Perplexity has unveiled a new framework called Search as Code (SaC) that enables AI agents to assemble custom retrieval pipelines dynamically, addressing limitations of traditional search methods. This development aims to improve accuracy and control in complex, multi-step tasks, highlighting a significant shift in AI search architecture.

On June 1, 2026, Perplexity’s research team published details of SaC, proposing a fundamental change: instead of treating search as a fixed API that returns static results, they suggest exposing the search stack as modular primitives that an AI can assemble into tailored pipelines. This involves three layers: the model as the control plane, a sandbox for deterministic execution, and a primitive set called the Agentic Search SDK.
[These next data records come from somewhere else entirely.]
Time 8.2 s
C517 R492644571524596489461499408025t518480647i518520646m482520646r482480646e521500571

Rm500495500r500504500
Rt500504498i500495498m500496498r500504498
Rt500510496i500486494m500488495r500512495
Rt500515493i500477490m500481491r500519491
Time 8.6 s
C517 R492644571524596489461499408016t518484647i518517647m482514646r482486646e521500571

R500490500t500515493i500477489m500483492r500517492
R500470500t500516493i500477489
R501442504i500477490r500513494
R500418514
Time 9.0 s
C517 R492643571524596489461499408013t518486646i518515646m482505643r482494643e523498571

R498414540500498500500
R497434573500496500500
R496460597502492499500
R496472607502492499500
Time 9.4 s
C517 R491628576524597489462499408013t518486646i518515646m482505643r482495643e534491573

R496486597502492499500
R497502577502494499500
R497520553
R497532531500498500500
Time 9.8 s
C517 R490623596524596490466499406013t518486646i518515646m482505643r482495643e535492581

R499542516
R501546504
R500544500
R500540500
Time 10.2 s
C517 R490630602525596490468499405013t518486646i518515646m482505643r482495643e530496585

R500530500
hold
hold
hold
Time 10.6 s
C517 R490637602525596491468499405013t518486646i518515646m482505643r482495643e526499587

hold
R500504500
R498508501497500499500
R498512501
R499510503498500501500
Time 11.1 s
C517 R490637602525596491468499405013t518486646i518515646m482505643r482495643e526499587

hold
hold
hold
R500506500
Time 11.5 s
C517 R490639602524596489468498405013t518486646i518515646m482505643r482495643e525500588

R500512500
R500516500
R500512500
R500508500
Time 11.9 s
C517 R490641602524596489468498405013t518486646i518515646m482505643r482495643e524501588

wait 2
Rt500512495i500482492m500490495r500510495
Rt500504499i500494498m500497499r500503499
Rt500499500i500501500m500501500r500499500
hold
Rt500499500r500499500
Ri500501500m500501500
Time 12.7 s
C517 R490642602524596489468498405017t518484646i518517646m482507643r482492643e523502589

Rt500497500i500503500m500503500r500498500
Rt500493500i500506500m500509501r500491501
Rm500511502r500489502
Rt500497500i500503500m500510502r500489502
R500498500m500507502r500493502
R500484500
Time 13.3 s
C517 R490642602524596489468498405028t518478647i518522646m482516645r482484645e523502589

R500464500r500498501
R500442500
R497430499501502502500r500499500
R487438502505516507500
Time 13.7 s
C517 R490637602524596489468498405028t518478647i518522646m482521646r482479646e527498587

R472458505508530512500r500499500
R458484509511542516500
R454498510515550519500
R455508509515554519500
The core idea is that models can generate code to orchestrate retrieval, filtering, and ranking, rather than relying on monolithic endpoints. This approach allows for more flexible, precise control over search processes, especially for complex, multi-stage tasks.

Perplexity demonstrated SaC’s potential using a case study involving the identification and characterization of over 200 high-severity vulnerabilities. They reported 100% accuracy and an 85% reduction in token usage compared to traditional systems. In benchmark tests, SaC outperformed competitors on four out of five tests, including the new WANDR benchmark, where it achieved a 2.5× advantage. These results suggest that SaC can improve both the effectiveness and efficiency of AI-driven search.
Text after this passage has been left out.